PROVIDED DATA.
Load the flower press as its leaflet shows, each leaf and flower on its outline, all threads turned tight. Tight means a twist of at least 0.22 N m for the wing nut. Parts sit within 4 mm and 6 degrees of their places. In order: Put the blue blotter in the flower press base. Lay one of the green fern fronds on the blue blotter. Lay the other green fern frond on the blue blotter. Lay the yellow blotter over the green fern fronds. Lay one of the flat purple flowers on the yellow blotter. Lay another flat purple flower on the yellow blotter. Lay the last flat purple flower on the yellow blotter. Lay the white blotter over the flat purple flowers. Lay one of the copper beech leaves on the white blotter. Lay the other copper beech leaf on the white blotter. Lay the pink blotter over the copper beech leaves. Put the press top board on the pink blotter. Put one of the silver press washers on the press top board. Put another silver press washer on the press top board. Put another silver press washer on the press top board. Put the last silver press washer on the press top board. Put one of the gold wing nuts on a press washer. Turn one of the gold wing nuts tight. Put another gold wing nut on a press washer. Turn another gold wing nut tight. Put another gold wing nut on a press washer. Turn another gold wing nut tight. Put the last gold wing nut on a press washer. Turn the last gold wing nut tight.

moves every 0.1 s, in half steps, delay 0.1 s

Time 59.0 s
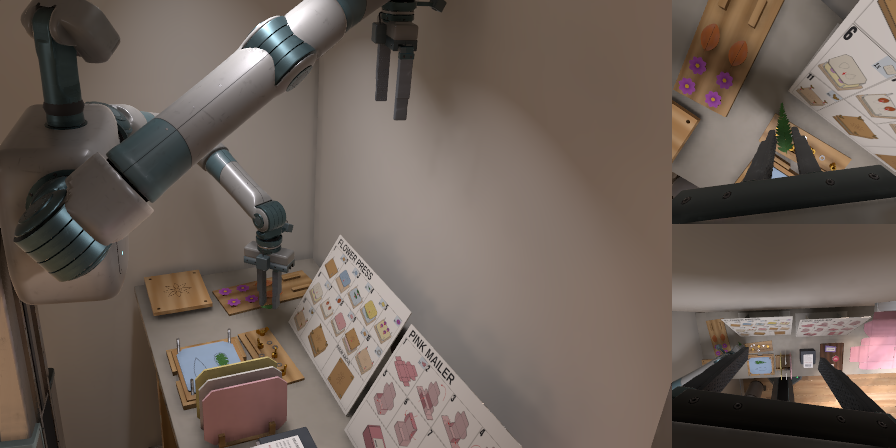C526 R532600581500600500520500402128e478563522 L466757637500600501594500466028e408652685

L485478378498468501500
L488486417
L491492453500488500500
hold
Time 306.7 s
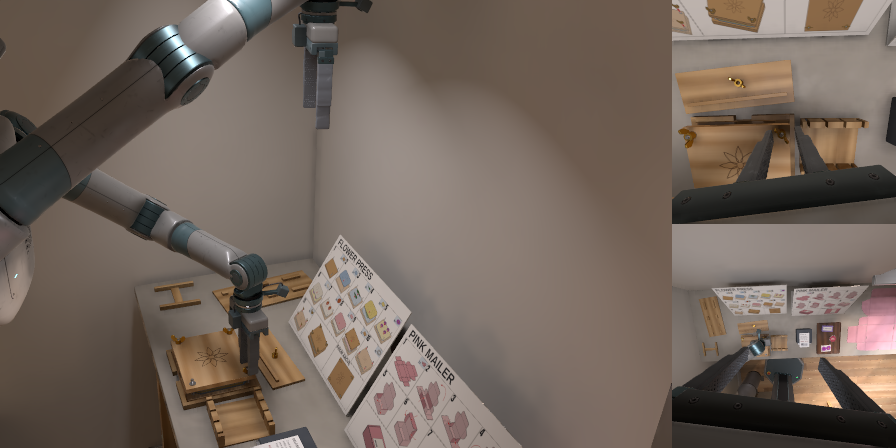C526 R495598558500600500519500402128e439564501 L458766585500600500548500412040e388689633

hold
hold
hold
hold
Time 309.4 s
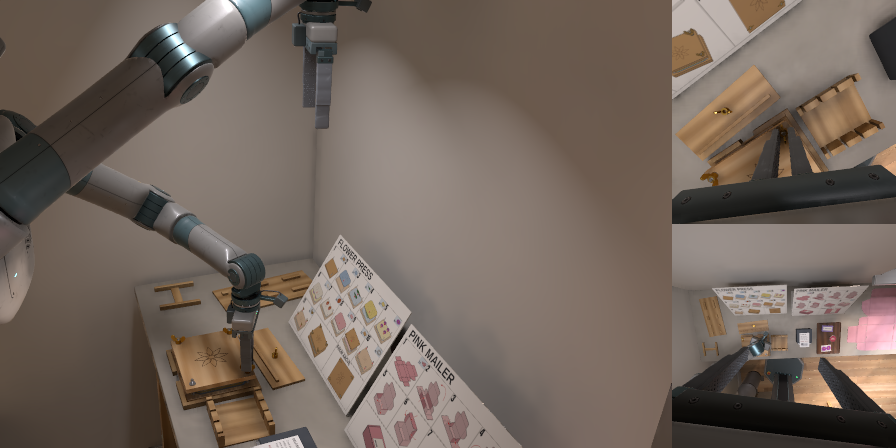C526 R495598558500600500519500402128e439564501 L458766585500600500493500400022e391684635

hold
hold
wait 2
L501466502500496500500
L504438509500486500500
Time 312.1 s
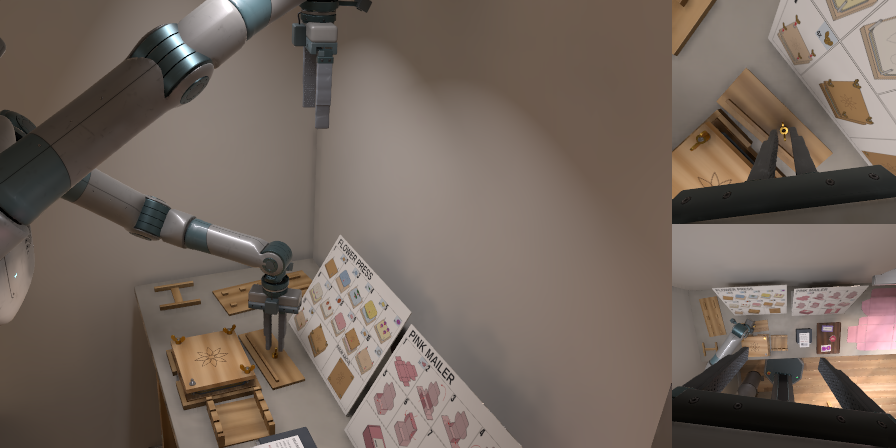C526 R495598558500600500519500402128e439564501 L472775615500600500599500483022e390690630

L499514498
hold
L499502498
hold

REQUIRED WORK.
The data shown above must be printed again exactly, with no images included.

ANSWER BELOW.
Load the flower press as its leaflet shows, each leaf and flower on its outline, all threads turned tight. Tight means a twist of at least 0.22 N m for the wing nut. Parts sit within 4 mm and 6 degrees of their places. In order: Put the blue blotter in the flower press base. Lay one of the green fern fronds on the blue blotter. Lay the other green fern frond on the blue blotter. Lay the yellow blotter over the green fern fronds. Lay one of the flat purple flowers on the yellow blotter. Lay another flat purple flower on the yellow blotter. Lay the last flat purple flower on the yellow blotter. Lay the white blotter over the flat purple flowers. Lay one of the copper beech leaves on the white blotter. Lay the other copper beech leaf on the white blotter. Lay the pink blotter over the copper beech leaves. Put the press top board on the pink blotter. Put one of the silver press washers on the press top board. Put another silver press washer on the press top board. Put another silver press washer on the press top board. Put the last silver press washer on the press top board. Put one of the gold wing nuts on a press washer. Turn one of the gold wing nuts tight. Put another gold wing nut on a press washer. Turn another gold wing nut tight. Put another gold wing nut on a press washer. Turn another gold wing nut tight. Put the last gold wing nut on a press washer. Turn the last gold wing nut tight.

moves every 0.1 s, in half steps, delay 0.1 s

Time 59.0 s
C526 R532600581500600500520500402128e478563522 L466757637500600501594500466028e408652685

L485478378498468501500
L488486417
L491492453500488500500
hold
Time 306.7 s
C526 R495598558500600500519500402128e439564501 L458766585500600500548500412040e388689633

hold
hold
hold
hold
Time 309.4 s
C526 R495598558500600500519500402128e439564501 L458766585500600500493500400022e391684635

hold
hold
wait 2
L501466502500496500500
L504438509500486500500
Time 312.1 s
C526 R495598558500600500519500402128e439564501 L472775615500600500599500483022e390690630

L499514498
hold
L499502498
hold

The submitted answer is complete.